From the Meteoritical Bulletin entry on Benenitra :

Benenitra        23°26.786’S, 45°4.692’E

Toliara, Madagascar

Confirmed fall: 27 July 2018

Classification: Ordinary chondrite (L6)

History: Reports of a meteor that detonated in a loud explosion, and stones falling from the sky into the town of Benenitra (pop. ~30,000) on the evening of July 27, 2018, were received by a visiting geologist, Timothy Marais, on July 30, 2018. He was shown photographs and several small fragments, two of which he purchased, weighing 99 and 14 g.

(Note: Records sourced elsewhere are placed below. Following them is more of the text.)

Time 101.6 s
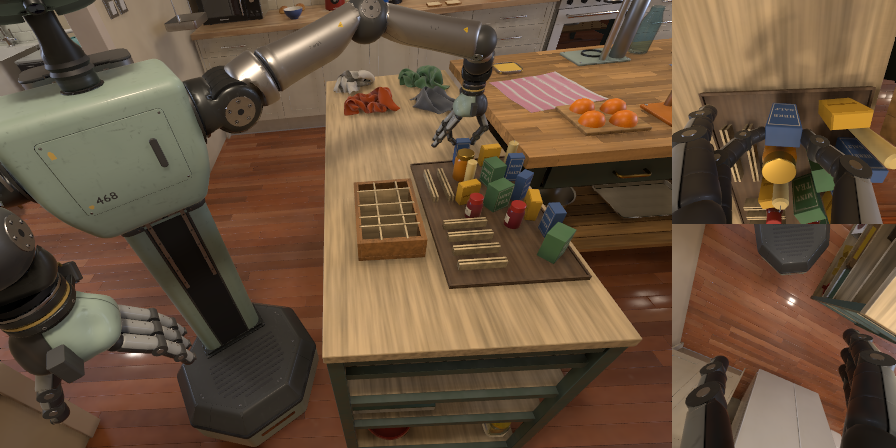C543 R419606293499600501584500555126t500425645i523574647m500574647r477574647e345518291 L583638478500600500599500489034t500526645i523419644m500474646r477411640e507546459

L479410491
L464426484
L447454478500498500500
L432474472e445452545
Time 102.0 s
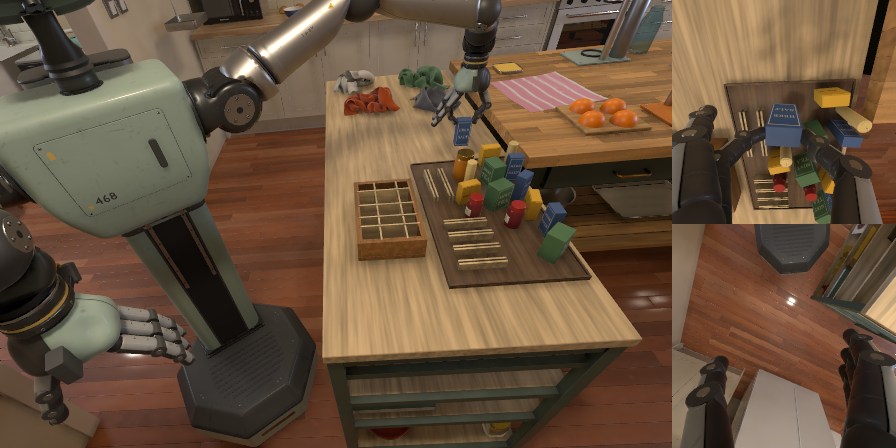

Roger Gibson and Lewis Ashwal in the School of Geosciences at the University of the Witwatersrand confirmed a meteorite origin for these specimens using petrographic analysis and EMPA. Confirmation of the date and time of the fall was obtained independently when an upper atmosphere infrasound event was identified on a bearing south-southwest of the CTBTO station IS33 near Antananarivo, Madagascar, at 17h16 GMT on July 27 by Dr. Andry Ramanantsoa (Laboratory of Seismology and Infrasound, University of Antananrivo). A weak ground tremor at approximately 17h17 GMT was identified in the data from the seismograph at the Sakaraha (SKRH) station approximately 80 km northwest of Benenitra by Dr Ranto Raveloson (Wits), and was interpreted to be related to the airburst. Magnetic susceptibility measurements were performed by Prof. Susan Webb (Wits).

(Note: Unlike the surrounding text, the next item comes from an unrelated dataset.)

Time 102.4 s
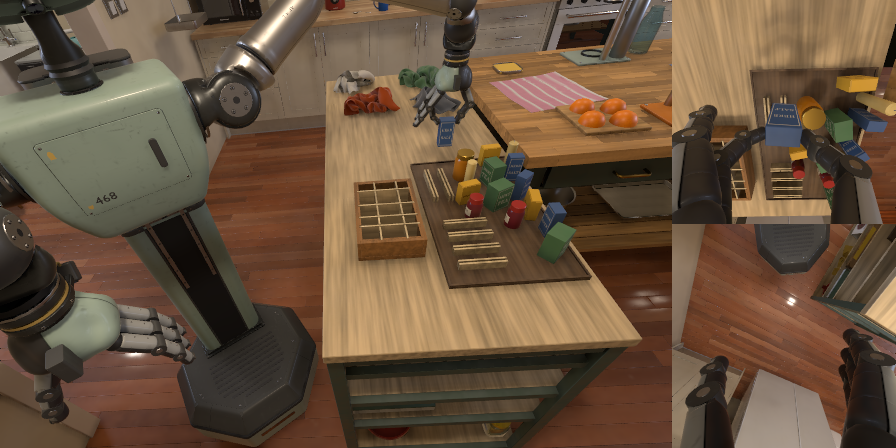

Physical characteristics: Two broken fragments containing small remnants of bluish-black to brown-black fusion crust and weighing 14 g and 82 g (after thin sectioning) consist of a light-gray matrix with disseminated metal (<1 mm) and some visible chondrules (<5 mm). The edge of the larger fragment, which contains a thin (<0.5 mm), dark-gray melt vein, was sectioned. Photographs taken by local residents show more than a dozen other fragments ranging in mass from ~100-1000 g; these show mostly intact fusion crusts with only limited chipping of edges. Samples range from subangular to subrounded to disc-shaped, with both sharp and rounded edges. Fusion crusts on these samples are generally smooth, with a few shallow regmaglypts.

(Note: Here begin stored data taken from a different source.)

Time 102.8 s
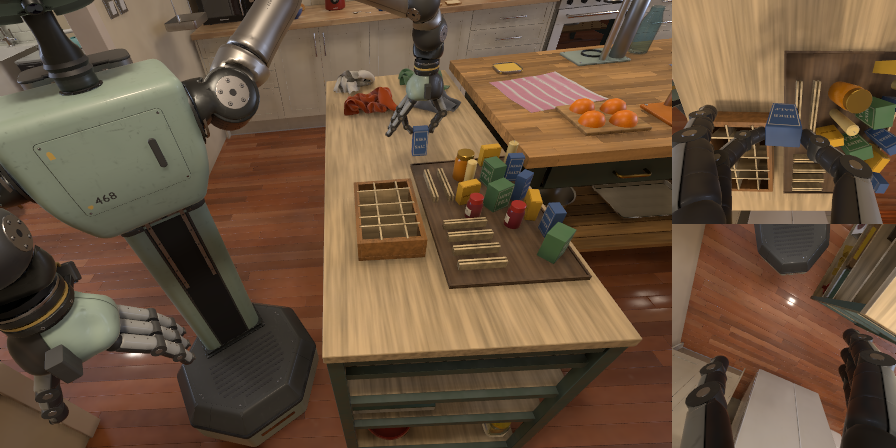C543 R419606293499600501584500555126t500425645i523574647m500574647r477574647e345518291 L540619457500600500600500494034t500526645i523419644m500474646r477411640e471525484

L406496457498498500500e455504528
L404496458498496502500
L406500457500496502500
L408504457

Petrography: (L.D. Ashwal and R.L. Gibson, Wits) Modal abundances: 50% olivine, 25% low-Ca pyroxene, 5% high-Ca pyroxene, 10% feldspar, 7% troilite, 2% kamacite, 1% taenite, and trace amounts of chromite and a silica-rich phase. Recognizable chondrules range in size between 1 and 4.5 mm in diameter, and include porphyritic olivine and/or pyroxene, barred olivine, radial pyroxene and cryptocrystalline types, although their original textures have been variably modified by secondary thermal effects. Feldspar is almost entirely crystalline, and occurs as irregular grains up to 100 μm across, many of which display twinning. Pyroxenes are untwinned, and most grains exhibit straight extinction, although minor undulatory extinction is present in some grains. Low-Ca pyroxene shows parallel extinction with respect to cleavage traces. High-Ca pyroxene occurs as irregular grains up to 20 μm across; exsolution lamellae were observed in a few grains. Shock features include planar and irregular fractures in olivine, undulatory extinction in feldspar and pyroxenes, and anastomosing opaque shock veins up to 75 μm thick.

Classification: Ordinary chondrite (L6), Shock level S3, Weathering level W0.